The significance of digits: just how reliable are reported numbers?
Jonathan Borwein (Jon) and David H. Bailey
When numbers of any sort are presented in mathematics, science, business, government or finance, it’s fair to say a reader assumes that the data are reasonably reliable to their last digit.
But presenting data to more digits of accuracy than is appropriate from the context can be deeply misleading, conveying much more reliability than is really present in the data.
If a light bulb is listed as using 40 watts, then its actual usage is certainly not 20 or 60 watts, but presumably between 39 and 41 watts. Or if the average interest rate paid on a set of securities is listed as 2.718%, then a reasonable reader presumes that the actual figure is between 2.717 and 2.719%.
The total number of significant digits can vary widely, depending on context. Some studies require enormous precision — we have published research studies requiring numbers to be computed to tens of thousands of digits.

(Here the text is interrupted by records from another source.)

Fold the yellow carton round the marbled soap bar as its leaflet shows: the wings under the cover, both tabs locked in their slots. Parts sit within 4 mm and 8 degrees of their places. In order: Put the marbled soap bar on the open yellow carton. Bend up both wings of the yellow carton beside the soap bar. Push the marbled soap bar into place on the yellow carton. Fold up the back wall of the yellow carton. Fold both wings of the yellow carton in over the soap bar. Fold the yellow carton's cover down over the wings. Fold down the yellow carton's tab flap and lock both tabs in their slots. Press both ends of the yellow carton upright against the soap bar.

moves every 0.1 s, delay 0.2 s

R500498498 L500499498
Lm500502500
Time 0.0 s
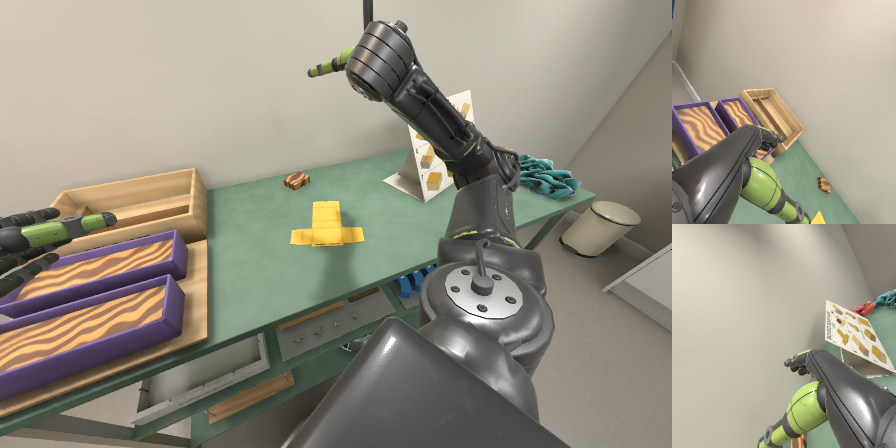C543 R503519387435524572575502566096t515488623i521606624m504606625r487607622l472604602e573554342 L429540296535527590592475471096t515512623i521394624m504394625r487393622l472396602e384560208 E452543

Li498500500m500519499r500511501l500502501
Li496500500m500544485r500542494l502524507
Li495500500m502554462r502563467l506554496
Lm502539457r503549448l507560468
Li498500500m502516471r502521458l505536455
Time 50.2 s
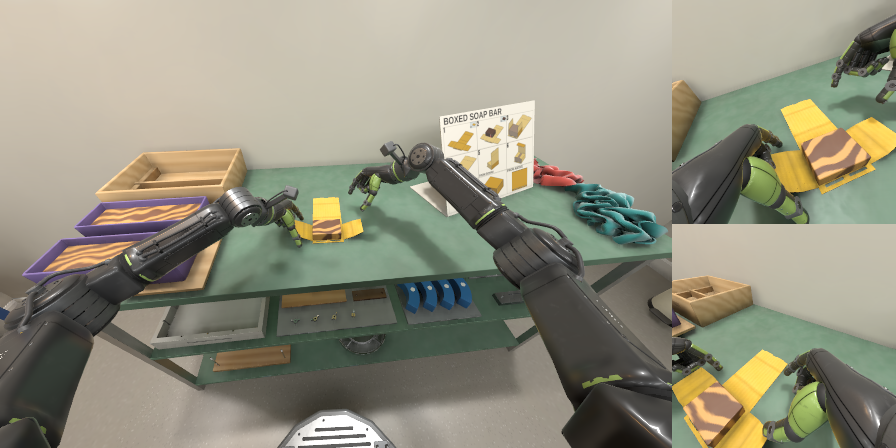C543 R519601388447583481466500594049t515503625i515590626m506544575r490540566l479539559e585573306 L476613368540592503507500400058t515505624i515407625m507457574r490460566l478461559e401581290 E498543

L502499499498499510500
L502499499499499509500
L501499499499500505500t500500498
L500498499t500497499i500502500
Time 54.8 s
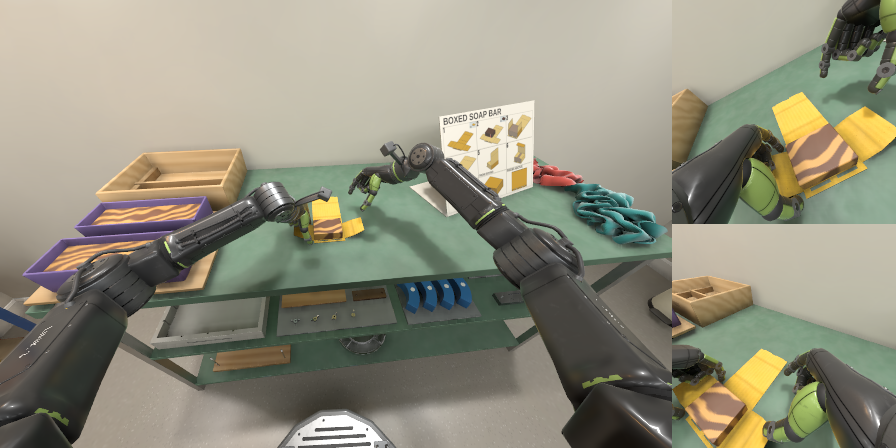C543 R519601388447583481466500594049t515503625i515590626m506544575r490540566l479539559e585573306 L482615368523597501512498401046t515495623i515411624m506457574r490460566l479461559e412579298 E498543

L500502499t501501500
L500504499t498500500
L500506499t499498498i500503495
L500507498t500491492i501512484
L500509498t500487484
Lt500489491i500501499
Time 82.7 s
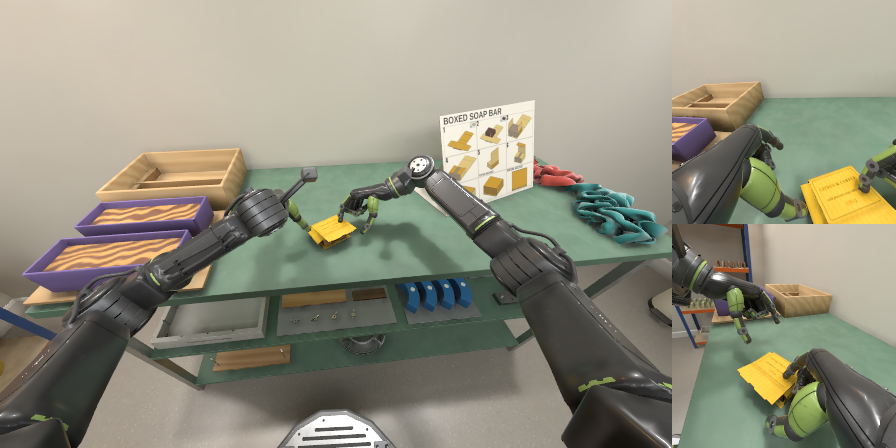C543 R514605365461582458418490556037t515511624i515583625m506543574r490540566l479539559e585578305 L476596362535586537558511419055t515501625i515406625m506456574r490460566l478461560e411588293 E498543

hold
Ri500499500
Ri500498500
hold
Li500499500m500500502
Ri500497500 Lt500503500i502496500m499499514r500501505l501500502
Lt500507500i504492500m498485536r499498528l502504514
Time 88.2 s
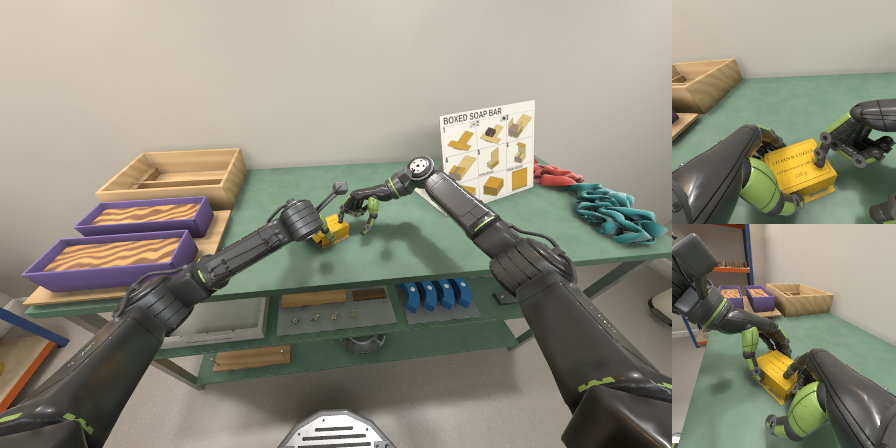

In other contexts, only one or two digit accuracy is appropriate.
Oil prices in 2040
By 2025, the nominal price will have hit [US]$123.90, rising steadily to [US]$177.40 by 2040. In real or inflation-adjusted terms the price will fall to [US]$95.40 by 2020 and hit [US]$101.60 by 2040, OPEC predicts.
Such impressive precision in prices projected to 2020, 2025, and 2040 is simply not defensible.
It’s hard enough to anticipate the price of oil even a few months ahead — few (if any) analysts foresaw the huge drop in oil prices in October 2014.
Any such predictions of future commodity prices (or stock prices, for that matter) are dependent on a large number of factors from costs of exploration, refining and shipping, to highly hard-to-quantify effects such as natural disasters, international political events and economic reversals.
What’s more, the technology of energy generation is changing rapidly and could drastically affect future oil prices. Already, fracking technology has dramatically increased US oil and natural gas output. This has been a major factor for the recent paradoxical drop in oil prices, in spite of horrific political developments in the Middle East and Russian imperial behaviour in the Ukraine.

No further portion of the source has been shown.